Crypto isn’t losing to artificial intelligence, it’s just ‘capitalism doing its job’, says Dragonfly

SAN FRANCISCO, CA – As artificial intelligence dominates both venture funding and headlines, some in crypto are beginning to wonder if the industry has missed its “ChatGPT moment” – or worse, if capital is permanently spinning away.

Haseeb Qureshi, managing partner at crypto venture firm Dragonfly, flatly rejects this framing.

“I would completely dispute this framing,” Qureshi said in an interview with CoinDesk at NEARCON 2026. “Less than 1% of AI users are paying. That means 99% are using the free tier. Crypto doesn’t have a free tier.”

Comparisons between AI’s explosive consumer adoption and crypto’s trajectory misunderstand the nature of the products, he argued. “There is no free Bitcoin. There is no free Ethereum,” he said, noting that while about 80% of Americans have tried some form of artificial intelligence, about 15% have owned crypto — a number he calls “a mass-market phenomenon.”

For Qureshi, the better lens is global utility, especially in payments. Stablecoins, he noted, have grown steadily regardless of price fluctuations. “Stablecoin supply has grown 50% year over year,” he said. “It’s exponential growth.”

Qureshi said the underlying fundamentals of crypto remain intact even as sentiment has cooled.

After the money

Venture dollars have undeniably shifted towards AI. But Qureshi sees it less as an indictment of crypto and more as the market doing what markets do.

“Money is a leading indicator,” he said. “People respond to money – they don’t respond to the reality on the ground.”

Crypto, even after multiple withdrawals, remains a $2 trillion asset class. And unlike AI giants like OpenAI, which employ thousands, crypto projects often scale with lean teams.
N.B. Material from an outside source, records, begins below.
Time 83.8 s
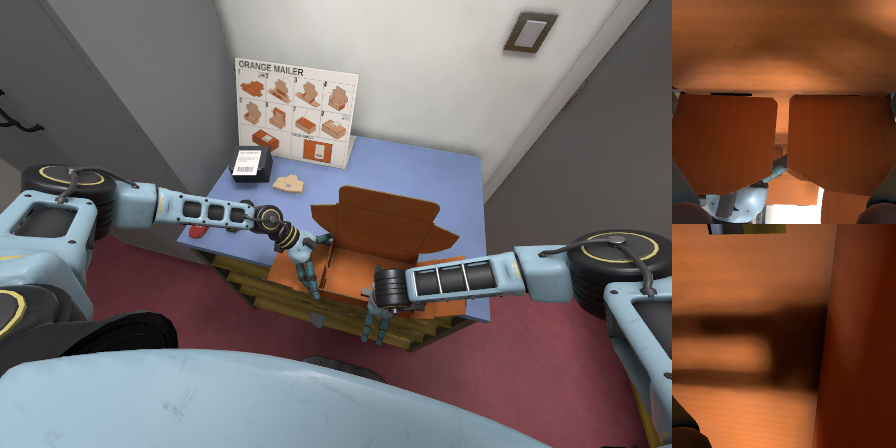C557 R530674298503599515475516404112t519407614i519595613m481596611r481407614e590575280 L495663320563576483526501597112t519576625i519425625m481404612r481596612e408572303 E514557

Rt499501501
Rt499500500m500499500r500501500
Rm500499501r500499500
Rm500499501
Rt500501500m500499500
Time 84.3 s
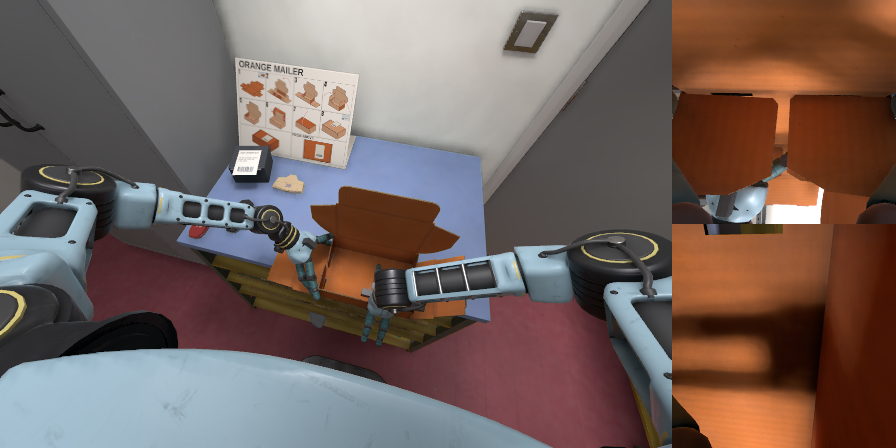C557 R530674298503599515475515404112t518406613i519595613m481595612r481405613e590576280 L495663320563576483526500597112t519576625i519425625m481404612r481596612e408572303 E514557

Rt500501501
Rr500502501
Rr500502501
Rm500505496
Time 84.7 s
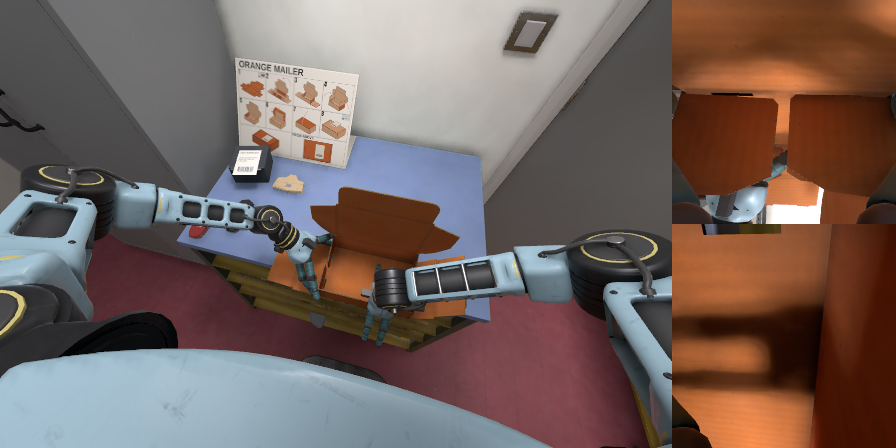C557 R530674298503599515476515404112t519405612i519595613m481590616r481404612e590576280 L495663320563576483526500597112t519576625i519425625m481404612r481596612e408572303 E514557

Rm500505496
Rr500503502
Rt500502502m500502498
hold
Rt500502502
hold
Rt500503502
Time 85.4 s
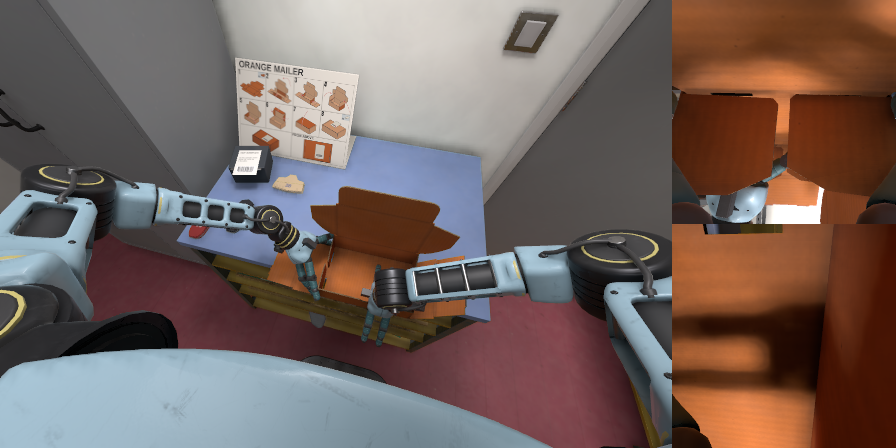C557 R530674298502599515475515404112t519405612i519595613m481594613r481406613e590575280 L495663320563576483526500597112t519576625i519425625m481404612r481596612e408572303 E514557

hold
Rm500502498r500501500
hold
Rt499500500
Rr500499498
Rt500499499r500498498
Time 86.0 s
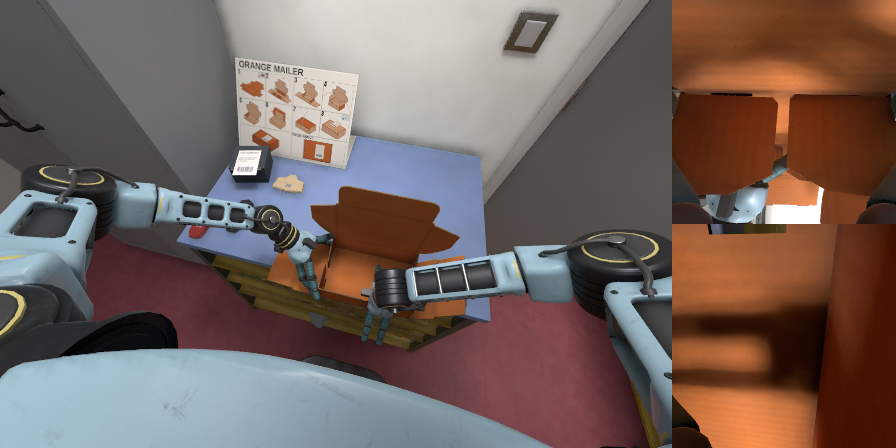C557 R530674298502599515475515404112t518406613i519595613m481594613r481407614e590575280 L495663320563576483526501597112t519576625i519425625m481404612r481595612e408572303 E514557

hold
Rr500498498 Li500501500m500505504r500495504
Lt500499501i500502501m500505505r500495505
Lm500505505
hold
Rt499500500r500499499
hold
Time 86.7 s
“We don’t have any 9,000-person companies like OpenAI — and that’s a good thing,” Qureshi said. “Crypto has incredibly high leverage as a technology. You don’t need very many people to build things that are on a world scale.”

He sees the latest decline as a correction after years of overfunding. “To the extent that there were too many people building too many things in crypto, the market corrects it. That’s capitalism doing its job.”

In fact, Dragonfly recently announced a $650 million fund — a move some observers characterized as bold given the current market crash.

“It’s the best time to double down,” Qureshi said. “Why would you want to double when prices are high? If you raise money and implement in all-time high prices, that’s when you should be nervous.”

Asked if anything more existential had changed in crypto over the past four months, he was blunt: “Did the fundamentals of the industry change that much? No.”

Crypto and Artificial Intelligence: Convergence or Mirage?

As Dragonfly explores investments at the intersection of crypto and AI, Qureshi cautioned against assuming that AI will revive crypto’s momentum.

“Should AI save crypto? F*** no,” he said. “AI agents using crypto are so far away – it’s going to take years.”

He sees a familiar pattern of crypto attaching itself to any tech trend that is on the rise. “Chatbots are exciting? Great – we have chatbots with tokens. Agents are exciting? Great – you can buy layer 1 for agents,” he said. “As an investor, you just have to slow down.”

This does not mean that crypto’s identity is moving away from its roots. Recent narratives suggesting the industry has capitulated to Wall Street miss the point, Qureshi said.

“There are a lot of people who say that crypto capitulated and became a tool of Wall Street. I think that’s stupid,” he said. “The whole point of bitcoin is that it encompasses everyone’s use of the same technology. No one’s use affects anyone else’s.”

Cycles, not collapses

Qureshi attributes much of today’s gloom to short time horizons and simple fatigue.

“People in crypto have a pathologically short time horizon,” he said. “The prices have dropped many times.”

From ETF-driven rallies to tariff-induced pullbacks, volatility has defined the industry for over a decade. The pattern, he suggests, is neither new nor fatal.

“This idea that because prices have fallen, no one is going to use stablecoins anymore? Absurd,” he said.

For Qureshi, the story is not about AI replacing crypto, nor about the decline of crypto. It’s about cycles – and patience.

“Relax,” he said. “It’s not a disaster.”